Свободных лежанок в казарме оказалось больше половины — их поставили с запасом, рассчитывая на появление новых беспамятных бойцов. Я выбрал ту, которая стояла достаточно далеко и от входной двери, и от обоих окон. Выбрал, и только потом подумал, почему так. Память прямо не ответила, только передала смутное ощущение, будто опасность всегда пробиралась внутрь через окна и двери. Какая опасность могла таиться здесь, в обычной деревне, да еще битком набитой солдатами, память умолчала.

Соседи, судя по всхрапывающим звукам, уже спали, но ко мне сон не шел. Глядя в темный потолок, я размышлял.

В рассказе офицера ничего неожиданного не оказалось. И без того ясно, что я участвовал в какой-то битве, раз уж очнулся среди трупов. Еще выяснилось имя побежденного противника — не особо полезная информация.

Потом я вспомнил слова офицера — «наши маги». Интересно, а кто-то из выживших владел магией?

Я вот, например?

Человек на вершине холма вытягивает руку, его ладонь на мгновение окутывается огнем, а потом лес внизу вспыхивает и моментально сгорает, опадая серым пеплом.

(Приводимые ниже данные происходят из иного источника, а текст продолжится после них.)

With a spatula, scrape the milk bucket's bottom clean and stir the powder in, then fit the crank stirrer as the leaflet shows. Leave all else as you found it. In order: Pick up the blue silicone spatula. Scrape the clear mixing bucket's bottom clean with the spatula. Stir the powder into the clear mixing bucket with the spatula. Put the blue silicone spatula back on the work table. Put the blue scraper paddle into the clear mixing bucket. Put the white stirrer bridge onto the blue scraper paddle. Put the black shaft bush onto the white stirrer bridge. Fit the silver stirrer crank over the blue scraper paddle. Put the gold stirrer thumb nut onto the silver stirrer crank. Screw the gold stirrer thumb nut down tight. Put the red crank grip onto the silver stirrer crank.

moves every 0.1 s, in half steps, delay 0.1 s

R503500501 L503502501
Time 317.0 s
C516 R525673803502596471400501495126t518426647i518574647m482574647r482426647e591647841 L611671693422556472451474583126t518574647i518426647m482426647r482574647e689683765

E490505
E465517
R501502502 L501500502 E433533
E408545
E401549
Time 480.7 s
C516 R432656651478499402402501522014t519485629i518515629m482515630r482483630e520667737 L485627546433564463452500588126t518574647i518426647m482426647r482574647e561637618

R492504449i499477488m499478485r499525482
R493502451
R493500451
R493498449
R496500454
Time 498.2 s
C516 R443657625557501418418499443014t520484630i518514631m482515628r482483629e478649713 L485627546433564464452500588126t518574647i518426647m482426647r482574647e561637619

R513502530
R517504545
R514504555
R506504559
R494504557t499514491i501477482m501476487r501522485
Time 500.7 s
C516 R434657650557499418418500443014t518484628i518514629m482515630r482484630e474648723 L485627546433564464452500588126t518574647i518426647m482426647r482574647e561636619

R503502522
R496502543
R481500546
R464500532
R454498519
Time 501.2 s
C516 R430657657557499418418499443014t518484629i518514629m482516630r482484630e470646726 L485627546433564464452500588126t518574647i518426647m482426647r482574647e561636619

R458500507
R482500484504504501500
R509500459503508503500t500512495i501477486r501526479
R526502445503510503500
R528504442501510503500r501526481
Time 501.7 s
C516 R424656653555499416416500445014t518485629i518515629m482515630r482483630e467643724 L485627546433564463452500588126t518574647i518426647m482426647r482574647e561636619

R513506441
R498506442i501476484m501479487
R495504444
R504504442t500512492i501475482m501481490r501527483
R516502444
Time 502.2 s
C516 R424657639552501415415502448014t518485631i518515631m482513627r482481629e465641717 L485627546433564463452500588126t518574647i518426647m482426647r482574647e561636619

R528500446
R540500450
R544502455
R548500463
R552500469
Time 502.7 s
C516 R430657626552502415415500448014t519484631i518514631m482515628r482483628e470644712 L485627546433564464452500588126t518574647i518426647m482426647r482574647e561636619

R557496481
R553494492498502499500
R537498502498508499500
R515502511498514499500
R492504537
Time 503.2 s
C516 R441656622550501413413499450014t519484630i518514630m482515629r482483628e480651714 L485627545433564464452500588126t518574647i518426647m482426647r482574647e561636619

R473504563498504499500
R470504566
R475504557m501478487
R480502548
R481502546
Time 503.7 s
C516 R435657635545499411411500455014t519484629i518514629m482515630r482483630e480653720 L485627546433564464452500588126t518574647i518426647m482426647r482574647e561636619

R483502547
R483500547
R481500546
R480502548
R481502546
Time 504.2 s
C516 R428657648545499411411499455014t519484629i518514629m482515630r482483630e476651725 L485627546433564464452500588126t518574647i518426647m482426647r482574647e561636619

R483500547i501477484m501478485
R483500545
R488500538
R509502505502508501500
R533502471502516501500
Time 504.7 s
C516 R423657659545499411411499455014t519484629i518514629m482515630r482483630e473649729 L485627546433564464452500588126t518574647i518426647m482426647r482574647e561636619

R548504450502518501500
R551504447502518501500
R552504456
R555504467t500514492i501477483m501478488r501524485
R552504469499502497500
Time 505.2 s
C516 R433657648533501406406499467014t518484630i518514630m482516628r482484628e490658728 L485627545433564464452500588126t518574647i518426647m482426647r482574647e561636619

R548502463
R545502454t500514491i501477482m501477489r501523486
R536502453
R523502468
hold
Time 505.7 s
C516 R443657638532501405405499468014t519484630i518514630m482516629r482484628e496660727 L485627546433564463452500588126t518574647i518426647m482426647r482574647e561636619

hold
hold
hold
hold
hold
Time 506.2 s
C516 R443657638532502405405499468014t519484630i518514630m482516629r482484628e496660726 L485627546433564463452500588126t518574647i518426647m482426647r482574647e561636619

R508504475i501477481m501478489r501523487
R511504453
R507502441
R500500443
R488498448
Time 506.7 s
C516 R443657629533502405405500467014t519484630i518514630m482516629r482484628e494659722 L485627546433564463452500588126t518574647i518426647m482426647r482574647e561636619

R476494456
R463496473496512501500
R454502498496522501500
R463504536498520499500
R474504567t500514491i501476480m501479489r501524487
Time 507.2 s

Я заморгал. Образ оказался таким ярким, будто огненный маг стоял прямо передо мной.

Сев, я вытянул вперед правую руку таким же движением, как человек в моем воспоминании, и мысленно приказал огню появиться…

Не то что огня, даже самой завалящей искры не вспыхнуло.

Я попробовал то же самое левой рукой, потом с сожалением опустил ее, вздохнул и упал назад на лежанку. Не маг, значит. Грустно. Хотя, раз я все забыл, то мог забыть и то, как призывать магию. Заклинания там какие-нибудь произнести или… м-м…

Использовать амулеты — сказала память, но, когда я попытался вытащить из нее чуть больше деталей, тут же пошла на попятный и притворилась, будто ничего мне не говорила.

Что-то шевельнулось в темноте. Послышался шелест. Такой тихий, что его должно было заглушить дыхание спящих — но не заглушило. И этот шелест мне отчего-то сильно не понравился, заставив остро пожалеть, что я безоружен.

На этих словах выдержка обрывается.